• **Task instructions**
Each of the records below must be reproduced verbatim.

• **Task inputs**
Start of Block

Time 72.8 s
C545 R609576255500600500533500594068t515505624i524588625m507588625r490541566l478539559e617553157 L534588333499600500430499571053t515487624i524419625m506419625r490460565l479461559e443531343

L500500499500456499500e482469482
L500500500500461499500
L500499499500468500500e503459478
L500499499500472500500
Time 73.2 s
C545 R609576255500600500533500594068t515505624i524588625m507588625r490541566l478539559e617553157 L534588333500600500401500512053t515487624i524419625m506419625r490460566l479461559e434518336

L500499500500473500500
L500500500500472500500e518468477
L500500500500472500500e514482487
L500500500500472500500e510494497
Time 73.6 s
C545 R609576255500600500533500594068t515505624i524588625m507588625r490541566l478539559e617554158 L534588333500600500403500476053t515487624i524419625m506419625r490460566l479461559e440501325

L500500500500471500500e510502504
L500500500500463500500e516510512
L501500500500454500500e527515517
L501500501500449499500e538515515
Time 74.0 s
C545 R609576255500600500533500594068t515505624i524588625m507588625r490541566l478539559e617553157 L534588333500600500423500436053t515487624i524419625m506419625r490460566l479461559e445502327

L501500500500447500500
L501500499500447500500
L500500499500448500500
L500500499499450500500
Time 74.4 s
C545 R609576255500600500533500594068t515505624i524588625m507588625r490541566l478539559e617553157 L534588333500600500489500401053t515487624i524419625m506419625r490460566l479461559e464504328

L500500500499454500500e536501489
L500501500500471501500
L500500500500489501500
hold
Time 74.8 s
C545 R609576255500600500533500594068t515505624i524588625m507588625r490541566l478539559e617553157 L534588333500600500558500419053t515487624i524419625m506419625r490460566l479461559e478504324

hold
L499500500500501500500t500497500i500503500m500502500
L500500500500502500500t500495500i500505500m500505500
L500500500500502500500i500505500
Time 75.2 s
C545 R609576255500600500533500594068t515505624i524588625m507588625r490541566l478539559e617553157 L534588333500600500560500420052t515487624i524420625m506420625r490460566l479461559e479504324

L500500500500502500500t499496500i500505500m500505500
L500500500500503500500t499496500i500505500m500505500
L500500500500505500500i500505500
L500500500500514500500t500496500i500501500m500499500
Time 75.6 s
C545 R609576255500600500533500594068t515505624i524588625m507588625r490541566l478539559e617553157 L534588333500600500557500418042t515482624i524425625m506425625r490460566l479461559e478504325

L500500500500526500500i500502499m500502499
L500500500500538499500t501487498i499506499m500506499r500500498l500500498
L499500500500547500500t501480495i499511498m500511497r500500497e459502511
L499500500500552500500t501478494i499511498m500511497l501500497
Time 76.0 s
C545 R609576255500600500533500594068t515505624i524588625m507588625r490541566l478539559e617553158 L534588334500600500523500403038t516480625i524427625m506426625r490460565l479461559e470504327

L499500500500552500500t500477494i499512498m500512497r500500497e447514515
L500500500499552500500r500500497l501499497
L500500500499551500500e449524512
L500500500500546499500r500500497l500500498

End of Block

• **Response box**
Time 72.8 s
C545 R609576255500600500533500594068t515505624i524588625m507588625r490541566l478539559e617553157 L534588333499600500430499571053t515487624i524419625m506419625r490460565l479461559e443531343

L500500499500456499500e482469482
L500500500500461499500
L500499499500468500500e503459478
L500499499500472500500
Time 73.2 s
C545 R609576255500600500533500594068t515505624i524588625m507588625r490541566l478539559e617553157 L534588333500600500401500512053t515487624i524419625m506419625r490460566l479461559e434518336

L500499500500473500500
L500500500500472500500e518468477
L500500500500472500500e514482487
L500500500500472500500e510494497
Time 73.6 s
C545 R609576255500600500533500594068t515505624i524588625m507588625r490541566l478539559e617554158 L534588333500600500403500476053t515487624i524419625m506419625r490460566l479461559e440501325

L500500500500471500500e510502504
L500500500500463500500e516510512
L501500500500454500500e527515517
L501500501500449499500e538515515
Time 74.0 s
C545 R609576255500600500533500594068t515505624i524588625m507588625r490541566l478539559e617553157 L534588333500600500423500436053t515487624i524419625m506419625r490460566l479461559e445502327

L501500500500447500500
L501500499500447500500
L500500499500448500500
L500500499499450500500
Time 74.4 s
C545 R609576255500600500533500594068t515505624i524588625m507588625r490541566l478539559e617553157 L534588333500600500489500401053t515487624i524419625m506419625r490460566l479461559e464504328

L500500500499454500500e536501489
L500501500500471501500
L500500500500489501500
hold
Time 74.8 s
C545 R609576255500600500533500594068t515505624i524588625m507588625r490541566l478539559e617553157 L534588333500600500558500419053t515487624i524419625m506419625r490460566l479461559e478504324

hold
L499500500500501500500t500497500i500503500m500502500
L500500500500502500500t500495500i500505500m500505500
L500500500500502500500i500505500
Time 75.2 s
C545 R609576255500600500533500594068t515505624i524588625m507588625r490541566l478539559e617553157 L534588333500600500560500420052t515487624i524420625m506420625r490460566l479461559e479504324

L500500500500502500500t499496500i500505500m500505500
L500500500500503500500t499496500i500505500m500505500
L500500500500505500500i500505500
L500500500500514500500t500496500i500501500m500499500
Time 75.6 s
C545 R609576255500600500533500594068t515505624i524588625m507588625r490541566l478539559e617553157 L534588333500600500557500418042t515482624i524425625m506425625r490460566l479461559e478504325

L500500500500526500500i500502499m500502499
L500500500500538499500t501487498i499506499m500506499r500500498l500500498
L499500500500547500500t501480495i499511498m500511497r500500497e459502511
L499500500500552500500t501478494i499511498m500511497l501500497
Time 76.0 s
C545 R609576255500600500533500594068t515505624i524588625m507588625r490541566l478539559e617553158 L534588334500600500523500403038t516480625i524427625m506426625r490460565l479461559e470504327

L499500500500552500500t500477494i499512498m500512497r500500497e447514515
L500500500499552500500r500500497l501499497
L500500500499551500500e449524512
L500500500500546499500r500500497l500500498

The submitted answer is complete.